Test media were prepared from a common base medium with the 12 test components added at the appropriate amounts according to the DoE levels. To control for media preparation, a reference medium with defined expansion properties was prepared in parallel. All media were adjusted to pH = 7.2 and osmolality = 300 mOsm/Kg H2O.

Data Processing and Modeling

All statistical analysis were carried out with the statistical software R v3.6.0 (R Core Team, 2020) and RStudio v1.1.463 (2009–2018 RStudio, Inc.). Data processing and visualization was carried out with package tidyverse v1.2.1. Design of Experiments was carried out with package daewr v1.1-7 and rsm v2.1.0. Modeling and feature selection was carried out with package caret (using the integrated ranger package v4.6-7, glmnet package v2.0.18 and MASS package v7.3-51.4). Cluster analysis was carried out with package cluster v2.1.0 and clustertend v1.4, visualization of multivariate data analysis was carried out with package factoextra v1.0.6.

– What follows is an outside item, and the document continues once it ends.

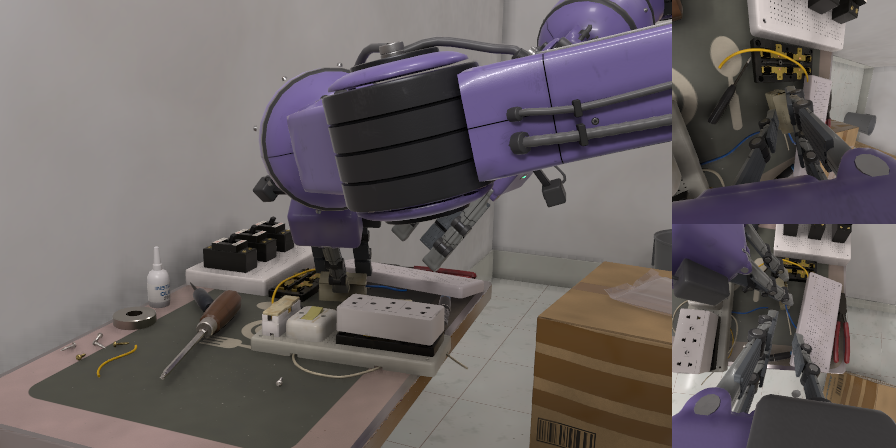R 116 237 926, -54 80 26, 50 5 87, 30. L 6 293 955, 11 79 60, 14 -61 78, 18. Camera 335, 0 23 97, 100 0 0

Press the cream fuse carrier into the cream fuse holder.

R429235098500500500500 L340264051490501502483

As statistical tests in sections “Clustering and Selection of in silico Formulations”, “Evaluation of Selected Cluster Medium Formulation on a New Set of Donors”, and “Evaluation of Model Performance” an ANOVA followed by Tukey post hoc test at a significance level <0.05 was performed.


Strategy Outline

We aimed to improve a proprietary base medium formulation for the expansion of primary human T cells. In contrast to a traditional optimization strategy based on sequential screening, characterization and optimization (sco) steps (Anderson, 2019) (Figure 1A), we carried out a one-time media optimization using a machine learning pipeline. We reasoned that cell viability at an early stage of cell culture might be influenced by an independent set of components than the T cell expansion at the end of culture, which could additionally contribute to overall expansion. Therefore, we selected T cell viability on day 3 and T cell expansion on day 6 as response variables. To account for the donor variability, we included cells from four human donors into the analysis as independent experimental blocks. This data served as our training set for the modeling steps. Our strategy consisted of following steps (Figure 1B) which are described in detail in sections “Data Collection,” “Data Modeling,” “Prediction of In Silico Formulations,” “Clustering and Selection of High-Performance In Silico Formulations,” and “Evaluation of Selected Cluster Medium Formulations on a New Set of Donors.”

Data Collection

We selected 12 cell culture media components (c01–c12), which might impact the performance of the base medium formulation in terms of T cell viability on day 3 and T cell expansion on day 6 of cell culture. These components belong to different categories, such as buffer substances, metabolically active components, proteins or trace elements. The diversity of selected components makes it difficult to draw conclusions about potential main effects of single components and synergistic effects of multiple components, so that an experimental design with high resolution was required. We decided on a 2k + 1 definitive screening design (Jones and Nachtsheim, 2011) in three levels (in scaled notation, -1, 0, and 1) to investigate main effects, curvature and interactions of the screened components with a minimum number of runs. One experimental block resulted in a total of 26 runs, consisting of 25 formulations and the reference medium with known performance (Supplementary Table 1). T cells isolated from four different donors were investigated in separate experimental blocks, resulting in four randomized complete blocks and a total of 104 runs. T cell viability on day 3 and T cell expansion on day 6 were recorded. The data was processed and served as our training set for the model building process.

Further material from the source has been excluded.